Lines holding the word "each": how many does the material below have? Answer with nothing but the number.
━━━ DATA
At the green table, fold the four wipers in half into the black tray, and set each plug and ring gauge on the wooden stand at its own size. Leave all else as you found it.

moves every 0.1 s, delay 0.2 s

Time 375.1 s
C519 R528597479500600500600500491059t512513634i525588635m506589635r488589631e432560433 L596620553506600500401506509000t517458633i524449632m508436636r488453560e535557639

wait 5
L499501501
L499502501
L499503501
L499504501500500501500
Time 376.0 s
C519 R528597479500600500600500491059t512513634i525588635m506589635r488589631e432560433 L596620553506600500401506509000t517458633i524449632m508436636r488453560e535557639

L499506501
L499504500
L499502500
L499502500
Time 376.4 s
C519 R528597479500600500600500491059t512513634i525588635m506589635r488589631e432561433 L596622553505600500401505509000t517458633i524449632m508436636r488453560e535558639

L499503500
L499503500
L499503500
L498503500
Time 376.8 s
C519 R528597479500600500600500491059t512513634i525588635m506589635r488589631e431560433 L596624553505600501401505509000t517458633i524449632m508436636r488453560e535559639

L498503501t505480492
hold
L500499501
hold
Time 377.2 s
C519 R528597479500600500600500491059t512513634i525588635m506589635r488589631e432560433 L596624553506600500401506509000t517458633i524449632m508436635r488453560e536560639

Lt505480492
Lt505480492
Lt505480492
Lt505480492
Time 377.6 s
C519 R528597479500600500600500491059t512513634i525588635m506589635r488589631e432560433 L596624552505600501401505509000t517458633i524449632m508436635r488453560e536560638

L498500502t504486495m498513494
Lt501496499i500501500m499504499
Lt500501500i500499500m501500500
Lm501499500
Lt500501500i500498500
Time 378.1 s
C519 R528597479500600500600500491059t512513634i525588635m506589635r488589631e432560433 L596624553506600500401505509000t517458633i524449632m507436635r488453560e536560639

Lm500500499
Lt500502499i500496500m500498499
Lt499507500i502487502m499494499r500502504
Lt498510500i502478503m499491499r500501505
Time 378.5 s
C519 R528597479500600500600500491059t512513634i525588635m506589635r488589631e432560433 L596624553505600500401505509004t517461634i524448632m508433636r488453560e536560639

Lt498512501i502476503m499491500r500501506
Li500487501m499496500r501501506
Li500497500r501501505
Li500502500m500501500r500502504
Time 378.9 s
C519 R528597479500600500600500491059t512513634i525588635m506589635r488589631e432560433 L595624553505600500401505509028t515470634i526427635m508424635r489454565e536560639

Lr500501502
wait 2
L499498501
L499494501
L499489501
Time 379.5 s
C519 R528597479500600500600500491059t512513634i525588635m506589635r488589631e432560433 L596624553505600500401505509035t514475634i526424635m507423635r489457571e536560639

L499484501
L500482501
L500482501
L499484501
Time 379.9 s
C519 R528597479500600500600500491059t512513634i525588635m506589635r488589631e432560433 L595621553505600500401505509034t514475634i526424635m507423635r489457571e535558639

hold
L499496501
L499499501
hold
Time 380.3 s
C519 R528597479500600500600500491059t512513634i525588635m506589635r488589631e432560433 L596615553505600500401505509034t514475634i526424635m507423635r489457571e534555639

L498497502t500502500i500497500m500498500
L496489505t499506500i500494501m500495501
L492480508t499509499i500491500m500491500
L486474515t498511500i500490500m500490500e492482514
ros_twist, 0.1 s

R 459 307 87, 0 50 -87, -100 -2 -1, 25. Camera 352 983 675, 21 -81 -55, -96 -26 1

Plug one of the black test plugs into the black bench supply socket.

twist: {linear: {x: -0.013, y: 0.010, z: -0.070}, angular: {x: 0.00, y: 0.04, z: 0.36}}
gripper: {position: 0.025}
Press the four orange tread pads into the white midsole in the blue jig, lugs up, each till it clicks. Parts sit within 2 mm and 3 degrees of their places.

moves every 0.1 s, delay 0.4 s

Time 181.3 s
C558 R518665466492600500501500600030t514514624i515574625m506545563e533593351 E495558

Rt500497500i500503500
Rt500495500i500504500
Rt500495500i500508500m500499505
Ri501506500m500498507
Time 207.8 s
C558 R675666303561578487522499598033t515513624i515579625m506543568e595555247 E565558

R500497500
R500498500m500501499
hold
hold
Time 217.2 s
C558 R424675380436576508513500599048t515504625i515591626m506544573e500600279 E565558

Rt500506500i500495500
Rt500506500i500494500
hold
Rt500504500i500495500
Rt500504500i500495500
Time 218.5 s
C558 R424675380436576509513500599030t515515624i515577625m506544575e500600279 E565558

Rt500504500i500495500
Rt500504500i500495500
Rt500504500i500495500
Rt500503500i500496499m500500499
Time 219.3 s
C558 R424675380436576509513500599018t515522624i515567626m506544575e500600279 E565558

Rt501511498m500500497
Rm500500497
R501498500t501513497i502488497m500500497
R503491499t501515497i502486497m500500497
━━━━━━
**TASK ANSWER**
2